Homöopathie in der ADHS-Therapie
Es gibt auch alternative Versuche zur Behandlung von ADHS. Sie sollen die schulmedizinische Therapie ergänzen. Eine davon ist die Homöopathie. Manche Eltern und Patienten berichten von einer Verbesserung der Symptome. Die Auswahl an homöopathischen Mitteln ist groß. Abhängig von den Symptomen stehen Globuli auf Basis von Kalium phosphoricum, das die Konzentrationsfähigkeit fördern soll, bis hin zu Sulfur, das bei Impulsivität und Energieüberschuss gegeben wird.
Das Konzept der Homöopathie und ihre spezifische Wirksamkeit sind in der Wissenschaft umstritten und durch Studien nicht eindeutig belegt.
Ernährung bei ADHS
Manche Eltern berichten, dass Fast Food und eine zuckerhaltige Ernährung die Hyperaktivität ihrer Kinder zusätzlich steigert. Wissenschaftlich sind die Zusammenhänge zwischen einer solchen Ernährung und ADHS nicht eindeutig belegt.

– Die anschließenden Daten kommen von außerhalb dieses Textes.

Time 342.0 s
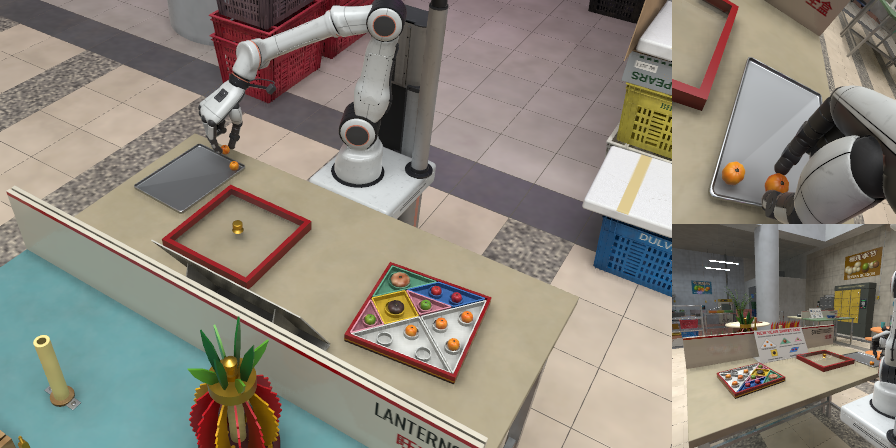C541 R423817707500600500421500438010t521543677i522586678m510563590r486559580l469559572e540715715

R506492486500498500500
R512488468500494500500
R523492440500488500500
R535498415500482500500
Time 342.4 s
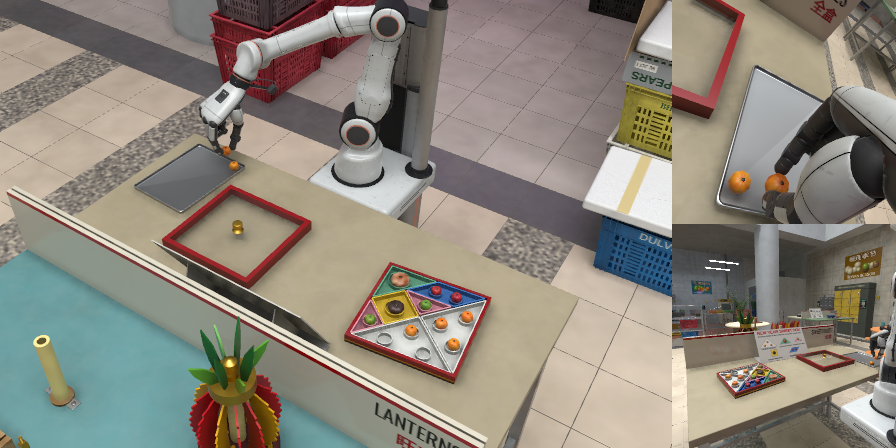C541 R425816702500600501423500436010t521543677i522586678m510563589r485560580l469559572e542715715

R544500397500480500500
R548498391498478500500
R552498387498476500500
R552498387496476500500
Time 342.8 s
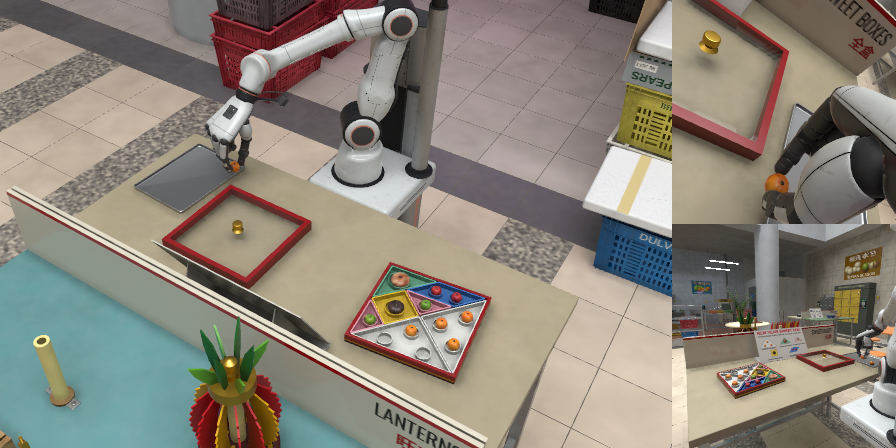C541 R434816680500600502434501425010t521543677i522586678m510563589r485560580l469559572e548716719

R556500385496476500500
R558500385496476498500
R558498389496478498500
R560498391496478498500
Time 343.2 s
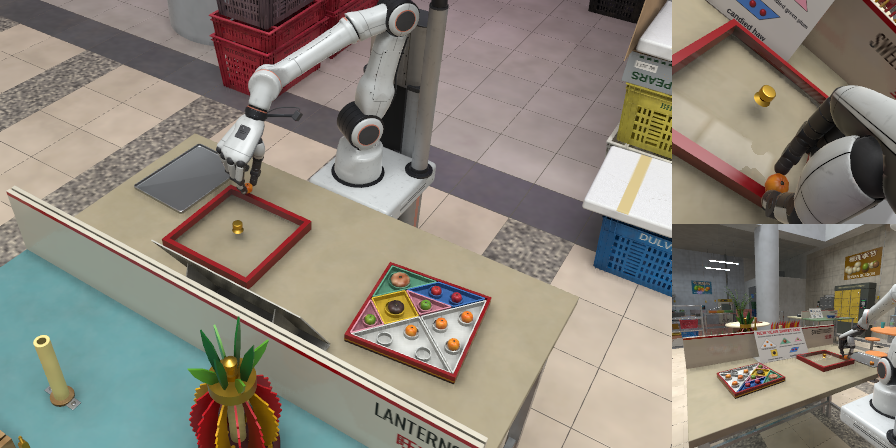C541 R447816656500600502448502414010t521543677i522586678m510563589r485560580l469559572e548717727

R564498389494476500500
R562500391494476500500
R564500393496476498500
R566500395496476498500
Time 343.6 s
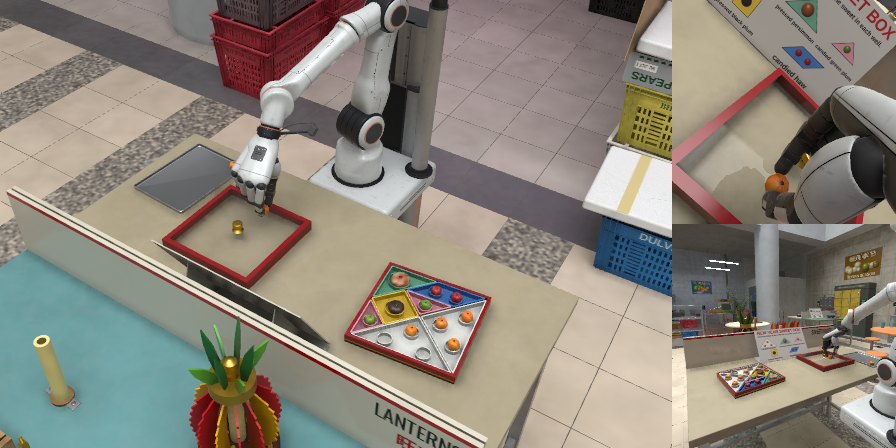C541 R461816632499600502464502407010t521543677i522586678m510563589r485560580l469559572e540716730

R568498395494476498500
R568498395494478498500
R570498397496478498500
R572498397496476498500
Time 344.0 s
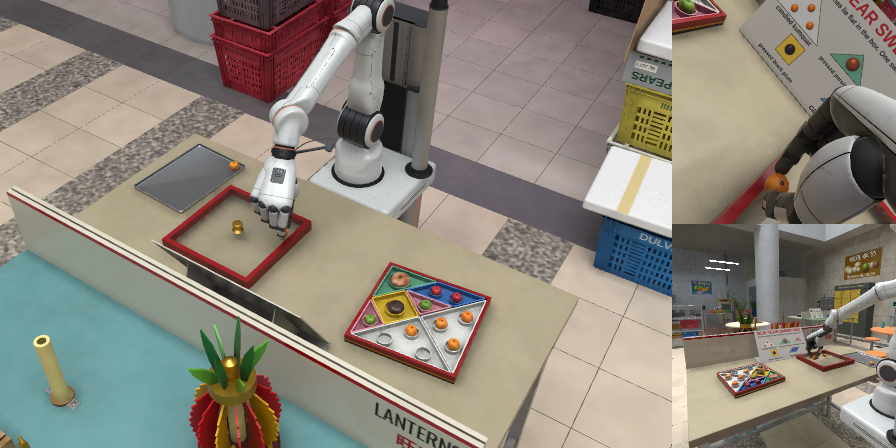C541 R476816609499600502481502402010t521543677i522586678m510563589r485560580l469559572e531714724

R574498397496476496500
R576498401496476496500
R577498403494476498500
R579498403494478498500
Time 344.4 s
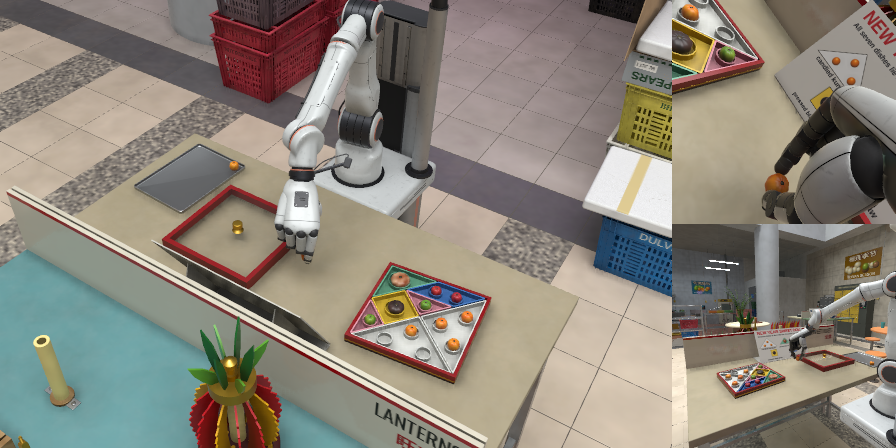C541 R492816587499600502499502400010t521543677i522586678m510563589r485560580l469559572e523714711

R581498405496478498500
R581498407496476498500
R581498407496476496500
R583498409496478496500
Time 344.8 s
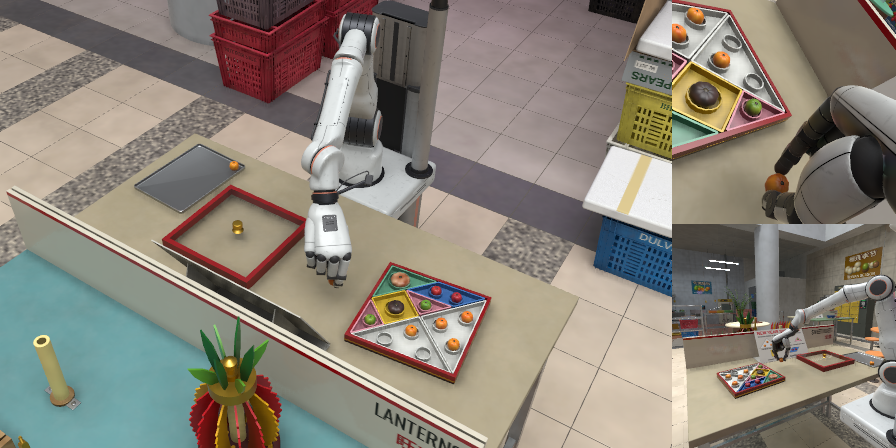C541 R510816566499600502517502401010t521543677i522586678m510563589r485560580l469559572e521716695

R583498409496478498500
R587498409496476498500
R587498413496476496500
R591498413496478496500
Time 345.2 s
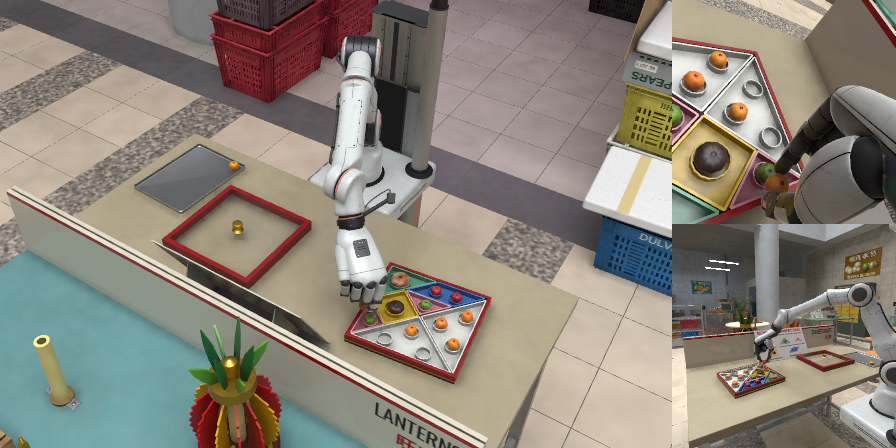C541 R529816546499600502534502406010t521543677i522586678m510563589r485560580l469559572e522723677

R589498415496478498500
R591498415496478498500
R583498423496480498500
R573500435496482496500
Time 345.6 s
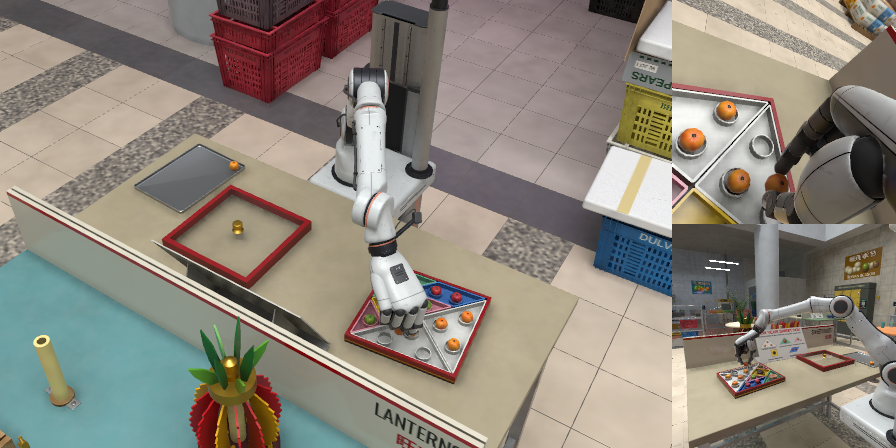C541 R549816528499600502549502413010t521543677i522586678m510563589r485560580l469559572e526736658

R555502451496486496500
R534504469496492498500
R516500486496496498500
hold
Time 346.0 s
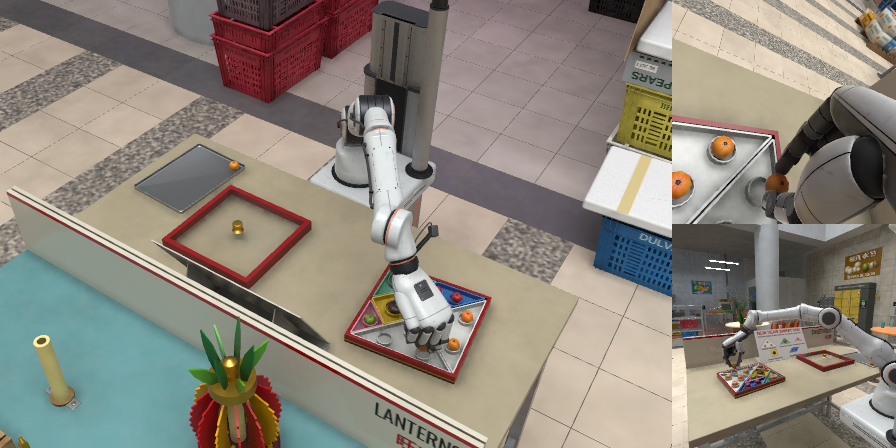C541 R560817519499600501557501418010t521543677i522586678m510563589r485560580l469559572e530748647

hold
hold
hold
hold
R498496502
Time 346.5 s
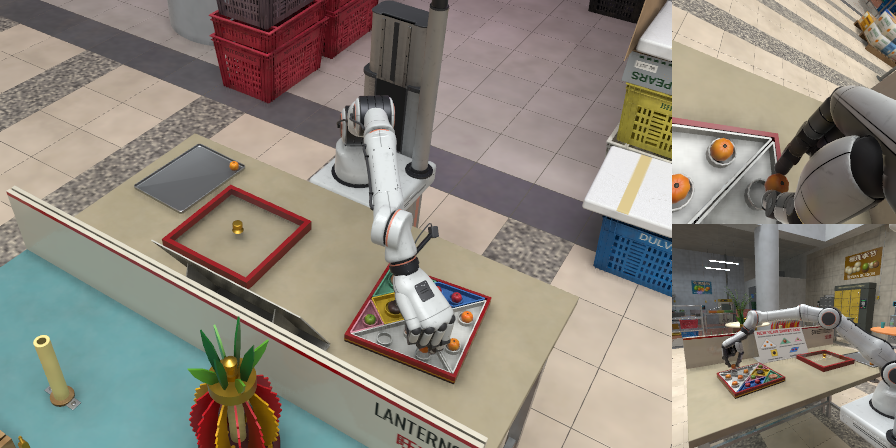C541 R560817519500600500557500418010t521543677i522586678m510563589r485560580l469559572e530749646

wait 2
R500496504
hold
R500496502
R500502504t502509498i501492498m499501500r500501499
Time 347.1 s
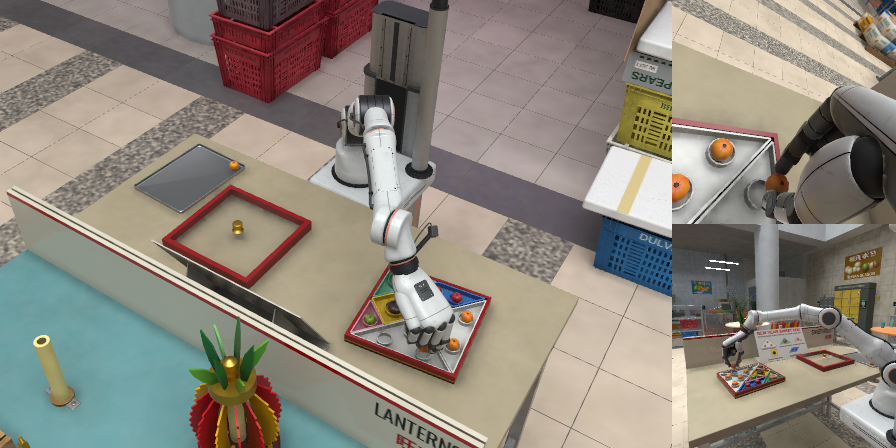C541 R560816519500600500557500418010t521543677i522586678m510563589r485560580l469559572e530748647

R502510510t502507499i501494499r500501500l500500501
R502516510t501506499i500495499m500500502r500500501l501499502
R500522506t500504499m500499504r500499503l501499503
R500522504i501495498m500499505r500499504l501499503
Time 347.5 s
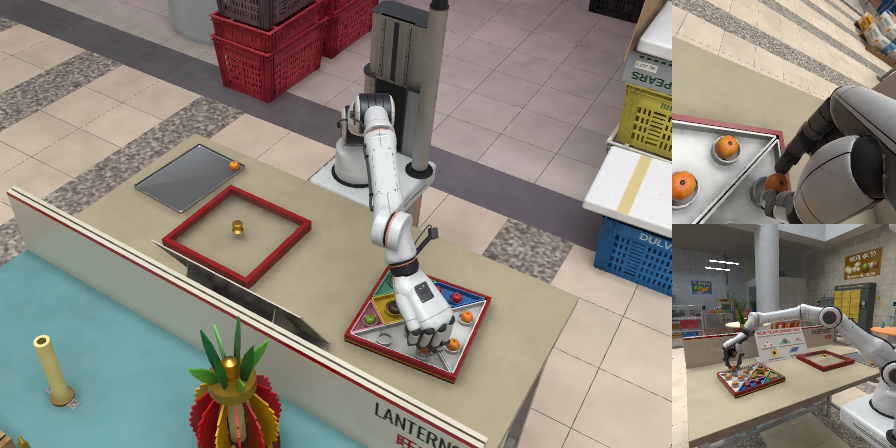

Anders ist es bei Kindern, die sowohl unter ADHS, als auch einer Nahrungsmittelunverträglichkeit oder -allergie leiden. In diesen Fällen bessert eine allergenarme Ernährung bei vielen Kindern die Symptome von ADHS. Ernährung kann dann einen positiven Beitrag leisten. Zusätzlich zur Standardbehandlung empfehlen Ärzte daher oft eine Ernährungsumstellung. Einige Nahrungsmittel, die häufig Allergien auslösen, sind zum Beispiel Milchprodukte, Eier, Nüsse sowie Farb- und Konservierungsstoffe.